所谓的满族遗老们个个痛哭流涕,却没见几个人真的为满清殉国。
反倒是有一些汉臣学者,坚守所谓的“士大夫气节”“纲常伦理”,为满清殉葬。
真是天大的讽刺。
“既然如此,那本都便成全你的忠烈之名。”李驍淡淡说道。
“拉下去,把他掛在旗杆上,別轻易给他死了。”
“让克夷门和兴庆府的守军瞧瞧,与我北疆作对的下场。

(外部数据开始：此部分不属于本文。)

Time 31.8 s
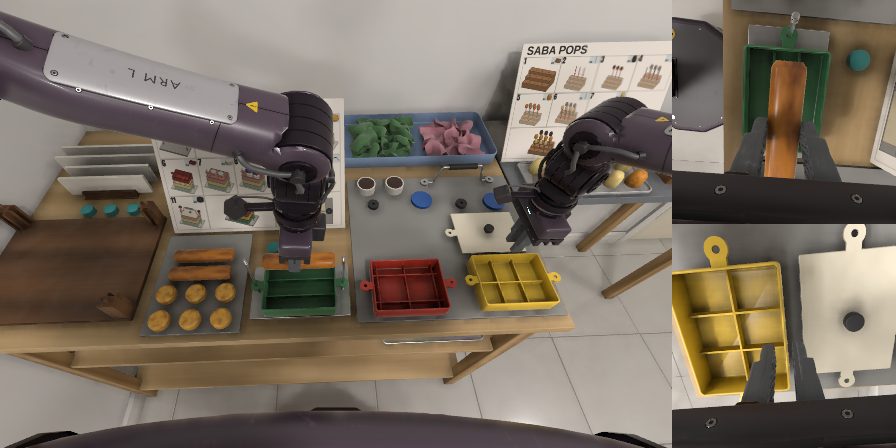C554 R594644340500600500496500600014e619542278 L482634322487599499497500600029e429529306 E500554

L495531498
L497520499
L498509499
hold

”
鬼名宏烈脸色骤然大变,眼眸中闪过一丝慌乱。
他怎么也没有想到,李驍竟然如此狼辣,
正常情况下,不应该是劝降不成便关起来,留待日后作为谈判的筹码吗?
怎么一言不合就要弄死自己?
他哪里想要什么忠烈之名,只想好好活著,继续享受荣华富贵。
可话已经说出口,就像屎都已经拉出去了,再把它捡起来吃回去,那多没面子。
於是,鬼名宏烈只能硬著头皮,梗著脖子喊道:“李驍,我不服!你使用阴谋诡计诈我,我死也不服!”
“敢不敢把我放回去,来一场堂堂正正的对决。”
“不服?”
李驍勒住马韁,居高临下地看著他,嘴角勾起一抹冷冽的弧度:“兵者,诡道也。”
“你身为夏国主帅,连这点道理都不懂?”
“战场之上,胜者为王,败者为寇。”
“你中伏被俘,不是因为本都用了诡计,而是因为你蠢,因为你贪。”
“拉下去。”
李驍不再看鬼名宏烈,语气冰冷如霜。
两名武卫军士兵立刻上前,架起瘫软在地的鬼名宏烈就走。
他挣扎著,嘴里胡乱喊著:“李驍!你不能杀我,我是夏国皇室宗亲。”
“杀了我,陛下绝不会放过你的。”
“放过我?”
李驍冷笑一声:“夏国气数已尽,李纯祐能否保得住他那颗狗头,还不一定呢!”
鬼名宏烈被拖拽著远去,高杆上很快升起他挣扎的身影。
李驍收回目光,视线落在不远处一名士兵身上,声音温和了几分,开口问道:“你叫什么名字?”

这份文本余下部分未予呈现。